20 March 2010


A Young Hare by Albrecht Dürer (1502)

April is still ten days away, but out there, across the broad expanse of dark-brown furrows, the air is already shimmering with heat. Seen from this low angle, from this quiet vantage place beside the hawthorn hedge, the heat haze seems concentrated and condensed; the white geodesic dome of the Chenies weather-radar looks misshapen and wobbling on the shaky substance of its tower.

The air is filled with the song of many skylarks, and from the asterisked lines of barbed wire by the bridle path come, over and over again, the same jangled notes of a corn bunting. A thrush is singing, and just now a woodpecker drummed from the direction of Baldwin’s Wood, but otherwise the place seems devoid of life. The fields here are too open, the hedgerows too sparse. The arable is a desert, a harsh and unpromising place for wild creatures.

Earlier this morning, though, when the sky was still grey with dawn and the light was only just good enough for the human eye to perceive detail, these same furrows were the scene of a prolonged and spectacular contest. Two buck hares, mad March hares, were fighting, either for territory, or for possession of a doe which remained unseen and, more than likely, indifferent to the outcome.

The contest, or ritual, was enacted as a chase in which the two hares displayed to the full their agility and powers of running, dashing across the clods, the subordinate animal doing most of the giving way. Occasionally, however, it mastered its timidity and stood its ground, rearing up on hind legs at the approach of its antagonist. Often as not it would think better of this tactic and again resume running, but once or twice it held firm and a few rather ineffectual sideswipes were exchanged.

These boxing matches are seldom seen nowadays. Changes in land use and farming methods have made the hare very scarce. Once it was a common animal, a feature of all landscapes such as this. It was included in the traditional list of the five beasts of the chase – the Hart, Hind, Hare, Boar, and Wolf – and occupied an important place in the tradition and lore of the countryside.

Nevertheless, for such a large animal (it can weigh upwards of seven pounds and is considerably bigger than its relative, the rabbit), the hare is adept at keeping a low profile. It can remain unsuspected in a district for many years, known only to those who are out and about at dawn and dusk, when hares are chiefly active, or who are lucky enough to glimpse one at some other time or find its traces.

This stretch between Flaunden and Chenies remains ideal hare country, with a fair amount of open and semi-permanent pasture, arable land, and a substantial amount of woodland, for the hare is just as much at home under the trees as it is in the open. Formerly there was a small but constant population of hares on the golf-course and in the adjoining Whippendell Wood at Watford, but human disturbance there is now too great and all but a few have gone.

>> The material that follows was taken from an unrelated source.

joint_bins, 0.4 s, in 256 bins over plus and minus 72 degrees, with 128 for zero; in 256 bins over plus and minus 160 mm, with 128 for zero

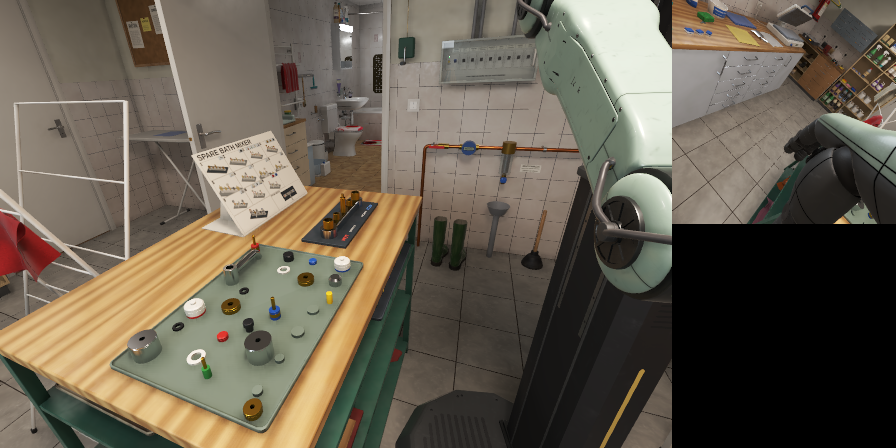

The hare’s main requirement, besides a supply of food, is a quiet, safe place where it can lie up during the day. Such a place is called a form and is usually a mere depression in the turf, preferably with overhanging grass stems or other vegetation to keep the hare out of sight. One hare may have many such forms in a small area, and when flushed from one will run to another to hide.

It is usually very difficult to flush a hare from its form, and it will remain there until the last moment, almost until you tread on it. Like most vegetarians of its size, it relies on being overlooked by predators. The eyes are so placed that it sees better to the rear than to the front; the eyes themselves are large and efficient and designed to give early warning of danger. Together with a very acute sense of smell and sensitive hearing which is enhanced by the large and controllable external ears, the eyesight makes it all but impossible to approach a hare undetected. You can be sure that if you can see the hare, the hare has long ago known all about you.

Once it does start running, the hare can cover the ground at up to thirty miles an hour, making short work of rough terrain. For preference it will run uphill, to get the best from those long hind legs. It is an able swimmer and will not hesitate to cross even quite wide rivers.

Unlike the young of the burrow-nesting rabbit, the newbom leverets are fully clothed and can see almost immediately. Two to five in number, the brood is placed in a special form by the mother and left alone while she goes off to feed; she suckles them at night.

Waiting here at the edge of the field, it seems that the hares are not going to reappear today. The bucks are in their forms, and so is the doe. Perhaps she is already pregnant, and, as you start for home at last, you wonder whether there will be leverets again this spring in the same place by the edge of the wood, where the grass is sweet and tussocky, under the resinous young branches of the Scots pines. As long as there are, all is not lost for our countryside.